A Political History of Glasgow:
The second facet of the MacKinnon Correspondence that was pertinent to my research interests was the narrative account authored by MacKinnon regarding Glasgow’s Political History. Much of his account is complementary to the letters he wrote to James (or vice-versa). For instance, he begins by discussing the fluctuating levels of employment experienced by the Glasgow weavers throughout the Napoleonic Wars, caused by the disruption and re-establishment of global trade routes, which were themselves contingent on military developments. MacKinnon subsequently maps the push for reform prior to 1815, which was spearheaded by the Glasgow weavers’ ultimately unsuccessful drive for “fixing a minimum wage of muslin weaving” . Two committees, one of manufacturers and of weavers, “were chosen to debate the question of wages before the Justices” , the delegates of which were named Kirman Finlay and Alexander Richmond. The weavers ultimately covenanted to strike, although there was no violent disturbance, and “everything was peaceable and quiet” – although, after the strike, “a number of the Tory manufactur[ers]… hinted to the government that there was a great number of weavers in the militia regiments, and that they might combine” to threaten the stability of the government . This in turn prompted the arrival of a “large military force” in Glasgow, as well as the removal of every Scottish militia regiment in England and Wales. Finlay and Richmond’s influence was more keenly felt after Napoleon’s defeat, as Finlay employed Richmond as a spy to “communicate any information as to any plots that might be forming against the government” . Richmond’s involvement in the exposure and trial of a dissenting committee is discussed in a separate article. MacKinnon also underscores the anger directed at what he labels the “mischievous” Corn Laws, stating that “the wages of cotton operatives during the [the winter of 1815] feel about 30 per cent” . Combined with poor harvests and a stark increase in the cost of living, MacKinnon remarks “is it any wonder that the people became discontented?” .

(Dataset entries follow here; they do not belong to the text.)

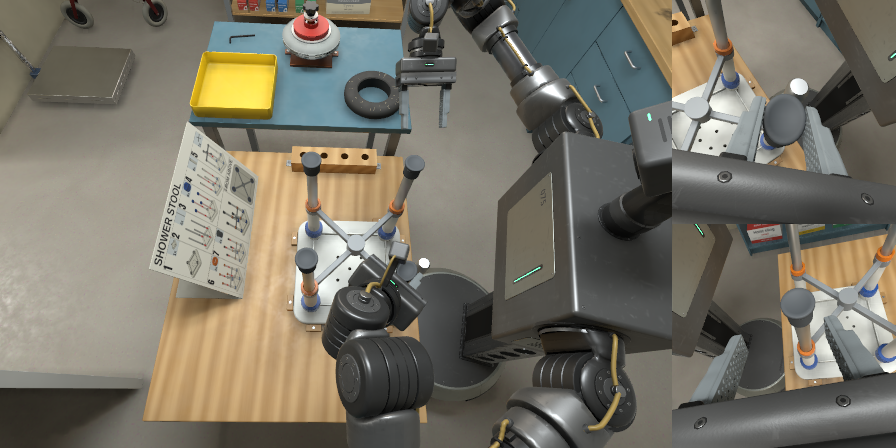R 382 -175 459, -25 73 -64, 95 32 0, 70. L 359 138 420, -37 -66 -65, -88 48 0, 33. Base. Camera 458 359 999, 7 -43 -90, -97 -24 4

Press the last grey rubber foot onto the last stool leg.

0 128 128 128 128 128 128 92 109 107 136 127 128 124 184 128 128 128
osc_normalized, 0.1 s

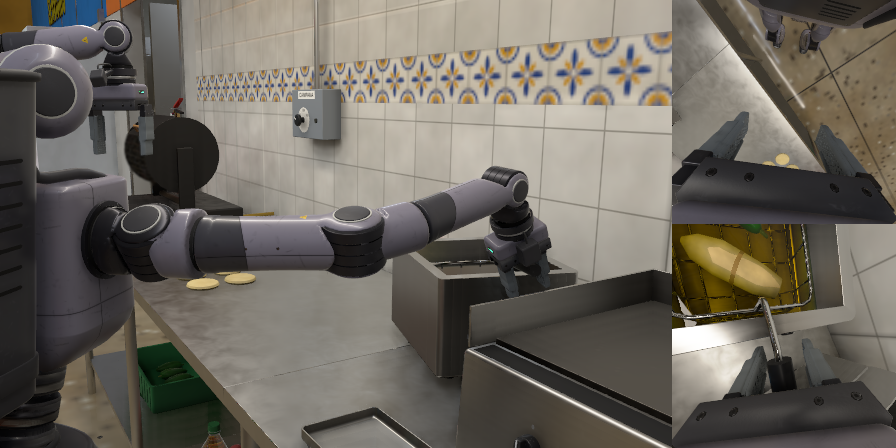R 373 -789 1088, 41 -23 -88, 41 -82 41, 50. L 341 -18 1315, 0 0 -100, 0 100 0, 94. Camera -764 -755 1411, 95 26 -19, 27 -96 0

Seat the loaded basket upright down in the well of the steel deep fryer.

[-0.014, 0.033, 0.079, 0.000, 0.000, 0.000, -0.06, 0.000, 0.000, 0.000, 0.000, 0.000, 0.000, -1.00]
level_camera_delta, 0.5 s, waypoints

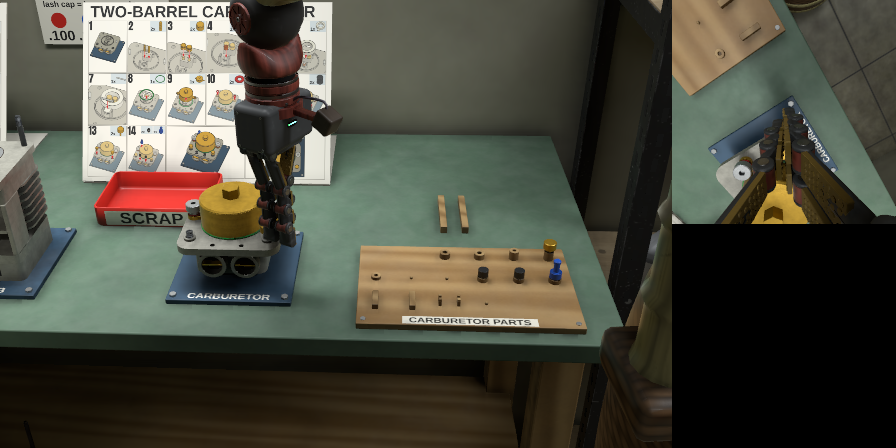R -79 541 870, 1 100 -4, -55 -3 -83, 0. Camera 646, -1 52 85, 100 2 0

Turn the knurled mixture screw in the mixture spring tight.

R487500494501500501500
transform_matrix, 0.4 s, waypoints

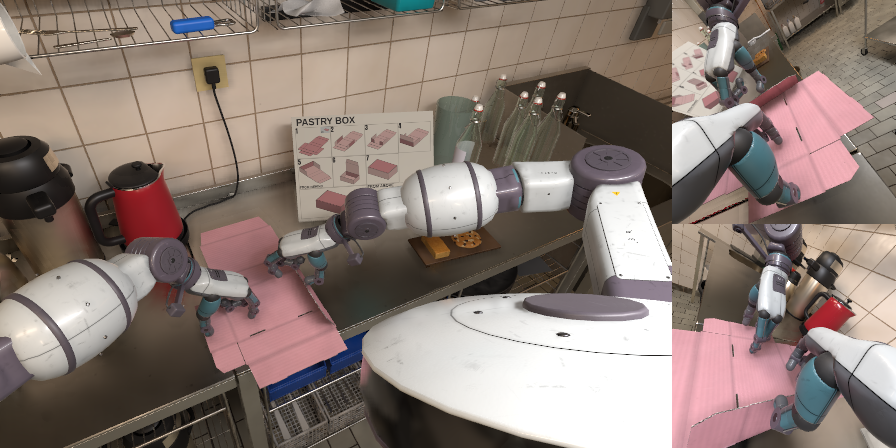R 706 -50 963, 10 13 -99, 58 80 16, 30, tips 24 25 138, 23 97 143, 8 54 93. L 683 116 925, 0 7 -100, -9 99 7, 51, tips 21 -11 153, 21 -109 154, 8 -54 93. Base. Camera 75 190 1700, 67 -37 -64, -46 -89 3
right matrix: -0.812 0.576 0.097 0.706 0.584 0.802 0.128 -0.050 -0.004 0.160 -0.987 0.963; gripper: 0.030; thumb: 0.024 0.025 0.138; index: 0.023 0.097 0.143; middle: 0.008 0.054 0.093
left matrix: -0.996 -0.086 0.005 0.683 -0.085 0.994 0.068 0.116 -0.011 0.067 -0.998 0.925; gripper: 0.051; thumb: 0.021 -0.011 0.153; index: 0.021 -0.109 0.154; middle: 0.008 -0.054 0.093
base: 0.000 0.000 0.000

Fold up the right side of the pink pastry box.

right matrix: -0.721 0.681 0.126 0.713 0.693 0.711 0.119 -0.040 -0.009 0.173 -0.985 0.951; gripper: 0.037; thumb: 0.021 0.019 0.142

The Scottish working-classes fared better in 1817 and 1818. Work “become more plentiful” and the harvest had evened out after deficiencies in 1815 and 1816. However, come 1819 “another dark cloud [arose] over Glasgow” with the introduction of Peel’s Bill, also referred to in MacKinnon’s letters to James. But “in order to reduce the number of notes in circulation, [Peel] refused to discount a great number of bills for merchants” . Consequently, “the merchants failed in scores”, which had knock-on effects for the manufacturers and in turn, the workers in the manufacturers’ employment . Therefore, shortly “thousands of unemployed workmen thronged the streets of Glasgow” , with no hope of relief supplied by a chance of an occupation in the army as there had been previously. Moreover, “the scarcity of money caused goods to fall in value” , causing financial ruin for the merchants and manufacturers. This turmoil was blamed on the government, and the “demagogues and the unemployed… petitioned for Parliamentary reform and extension of the suffrage, so [that they] might get better men to represent them and who would sympathise with them in their distress” . MacKinnon, rather poetically, illustrates the re-establishment of secret societies, observing that “drowning men will clutch at straws” . With the remark that the principles and objectives of these reformists, now called ‘Radicals’, “spread far and near” , MacKinnon’s account arrives at the eve of the 1st of April 1820 which saw the physical plastering of these Radical ends “in the towns and villages for twenty miles around” .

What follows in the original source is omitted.